Эта детская беззаботность разом улетучилась, когда весной 1812 года Бубиньку отвезли в Петербург и отдали в частный пансион Коллинса для подготовки к обучению в Пажеском корпусе. После родного семейного круга, привычной благодати взаимной любви на него повеяло холодом и чужетой от общества незнакомых подростков-сверстников. В первом же письме домой в Мару, куда вернулась Александра Фёдоровна с детьми, восторги столицей сменяются разочарованием от пансиона:
«<…> Ах, маменька, что за прелесть, Нева уже очистилась ото льда, сколько лодок и сколько парусников, сколько кораблей, но между тем, маменька, без вас всё кажется мне бесцветным, ибо когда я уезжал, я ещё не чувствовал всей печали, которую принесёт наша разлука, я не познавал её, но теперь, маменька, каково же различие. Петербург поразил меня красотой, всё вокруг кажется мне блаженствующим, но у всех здесь свои матери; я надеялся, что смогу радоваться с товарищами, но нет, каждый играет с другим как с игрушкою, без дружбы, без привязанности! Какое различие с тем, когда я был вместе с вами! <…> я надеялся обрести дружбу, но не обрёл ничего, кроме равнодушной и неискренней учтивости, кроме дружбы корыстной; когда у меня было яблоко или что другое, моими друзьями были все, но потом, потом всё как пропадало <…>» (перевод с французского).
Отныне двенадцатилетний отрок живёт весточками из дому (к сожалению, письма Александры Фёдоровны сыну не сохранились). Общение с матерью становится для его души необходимейшей потребностью. Тут не просто обязательные эпистолы тоскующего по маменьке примерного сына — тут сердечный разговор, исповедальный по сути.
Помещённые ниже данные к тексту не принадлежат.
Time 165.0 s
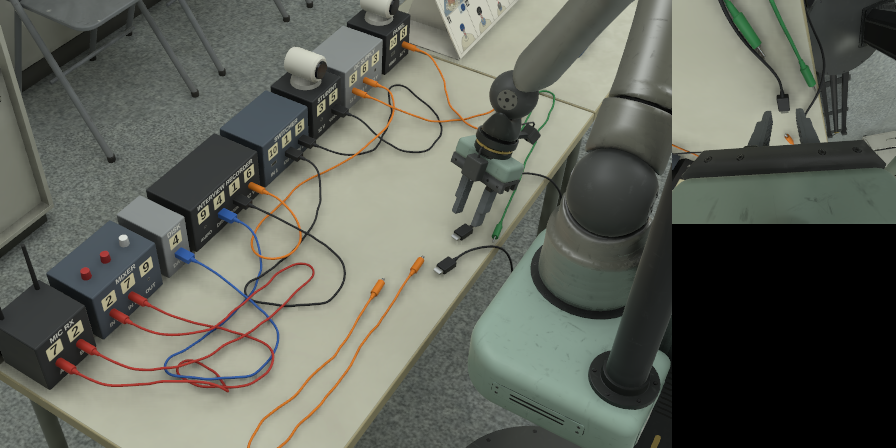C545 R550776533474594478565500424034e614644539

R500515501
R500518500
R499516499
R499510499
Лучше всего его душа сказалась тремя годами позже, когда Евгений дошёл до умения ясно и полно выражать свои чувства, но, конечно же, этими чувствами он жил с самого начала разлуки. Вот оно, то письмо, относящееся к апрелю — маю 1815 года:
«Любезная маменька. — Я прошу у вас тысячу и тысячу раз прощения за то, что столь долго не писал вам. Я постараюсь поправить свой проступок теперь и верю, что наша переписка никогда не прервётся. Вот уже весна, уже все улицы в Петербурга сухи, и можно гулять сколько угодно. Право, великая радость — наблюдать, как весна неспешно украшает природу. Наслаждаешься с великой радостью, когда замечаешь несколько пробившихся травинок. Как бы мне хотелось сейчас быть с вами в деревне! О! как ваше присутствие приумножило бы моё счастье! Природа показалась бы мне милее, день — ярче. Ах! когда же настанет это благословенное мгновение? Неужели тщетно я ускориваю его своими желаниями? Зачем, любезная маменька, люди вымыслили законы приличия, нас разлучающие? Не лучше ли быть счастливым невеждою, чем учёным несчастливцем? Не ведая того благого, что есть в науках, я ведь не ведал бы и утончённостей порока? Я ничего бы не знал, любезная маменька, но зато до какой высокой степени я дошёл бы в науке любви к вам? И не прекраснее ли эта наука всех прочих? Ах, моё сердце твердит мне: да, ибо эта наука счастья; вероятно, любезная маменька, вы скажете, что мои чувства обманчивы, что невозможно быть счастливыми, глядя только друг на друга, что скоро соскучишься. Я верю этому и повторяю это себе, но во мне говорит сердце — а оно безрассудно, всё это правда, но язык его так сладок… Это песнь Сирены. Прощайте, любезная маменька, будьте здоровы. Будьте так добры — позвольте купить мне лексиконы. Целую моих маленьких сестриц и братца. — Евгений Боратынский. <…>» (перевод с французского).